I call in the kids, still saying IF we get chickens. IF. Which ones would they want? What are their goals?

Brown eggs.


Friendly.

Pretty—good for showing in 4-H.

They each choose a breed. Buff Orpington. Barred Plymouth Rock.  Araucana.

I go back to work. Three more things scratched from the list.  Scratch. I’m starting to think chicken. I’ll just peck one more off the list. Maybe two. 

A few days later, my daughter calls the hatchery, to ask when the breeds we want will be available (you know. . . IF we decide to get chickens). The line is constantly busy. Yes. Busy. My daughter turns her iPhone to speaker mode and asks, “what is that sound?”

“That’s a busy signal.”

“What does it mean? Why doesn’t it go to voice mail?”

I shrug. “They’ve been in business since 1918. They’ve been in the same location since 1940. They probably still have a rotary phone.”

The kid tips her head at me.

“They’re taking orders in real time,” I tell her. “First come, first serve. No voice mail.”

“We should go,” she says. I’m not sure if she wants to see the chicks or the rotary phone, but I’m in.

I scratch & peck a couple more things from the list and we go.

I’m planning to ask about the hatching schedule and then—maybe—I’ll decide to place an order, so they’ll hold them for us.

A hatchery employee ducks out from the back, letting us know it will be just a minute more. (She’s on the phone.)

We move into a room where all the day-old chicks bob and peck and chirp. Their lives are full of anything-goes and I’m pretty sure not one of them has a list.

When I have a chance to ask about hatching dates, the woman helping us pushes a long strand of blond hair back into what’s left of her ponytail. “We have all those today.”

So right.

We’re driving home and youngest is holding a box filled with chirping birds and I’m thinking about this local art mecca where they’re holding a fiber festival over Memorial Day. Carol Ekarius is going to be there. I know, right!? Carol Ekarius!

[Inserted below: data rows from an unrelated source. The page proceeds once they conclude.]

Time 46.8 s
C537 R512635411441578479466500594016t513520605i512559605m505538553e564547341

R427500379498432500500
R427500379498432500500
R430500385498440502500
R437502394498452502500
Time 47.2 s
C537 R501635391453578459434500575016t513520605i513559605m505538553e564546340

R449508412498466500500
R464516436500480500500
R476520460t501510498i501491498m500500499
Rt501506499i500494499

Come on, author peeps, back me up. She wrote the book on chickens. And sheep. Well, books—plural. I have them lined up on my desk, next to my computer.

If I move through my million-item list a little faster, I could take those workshops.

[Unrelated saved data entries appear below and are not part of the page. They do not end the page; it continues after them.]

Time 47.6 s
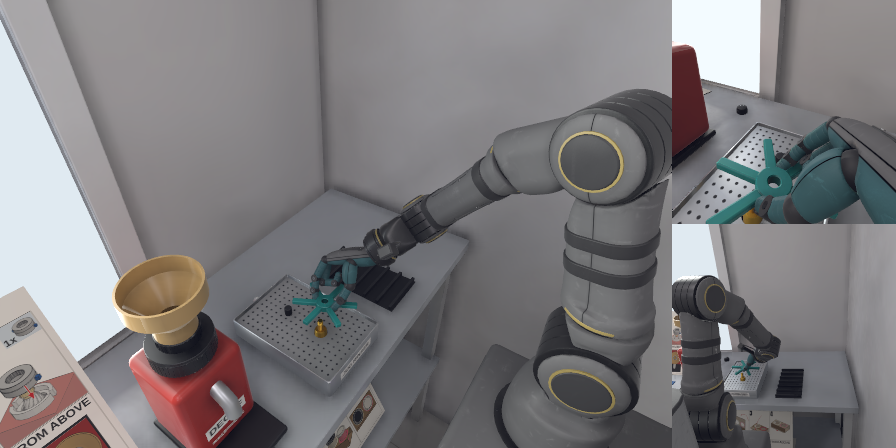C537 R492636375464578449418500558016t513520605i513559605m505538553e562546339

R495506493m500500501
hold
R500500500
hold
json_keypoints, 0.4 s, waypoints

As I drive, a short story about a girl with chickens keeps strutting its way into the corner of my mind. The girl is eight years old and she has this long strand of hair she pushes back into what’s left of her ponytail. I glance at my daughter in the rearview mirror. She keeps lifting the lid and peeking inside. Kids need more stories about chickens. I’m sure of it.

It takes a bit of time to set up the brooder box, but every minute of it delights me. We put little leg bands on the birds, weigh them, photograph them. We’re talking about history and conservation and changes in poultry-raising from the depression to now. We’re talking about diversity of genetics and how birds are related to dinosaurs.

When I return to my desk, my mind is humming. I make a serious dent in my list of things to do before I realize I have a message waiting.

“Where have you been?”

“Getting chickens!”

“Are you kidding me?”

“No. Why?”

“You seriously need to learn to say no, Johanna. You can’t do everything. You have a book coming out and a million things to do.”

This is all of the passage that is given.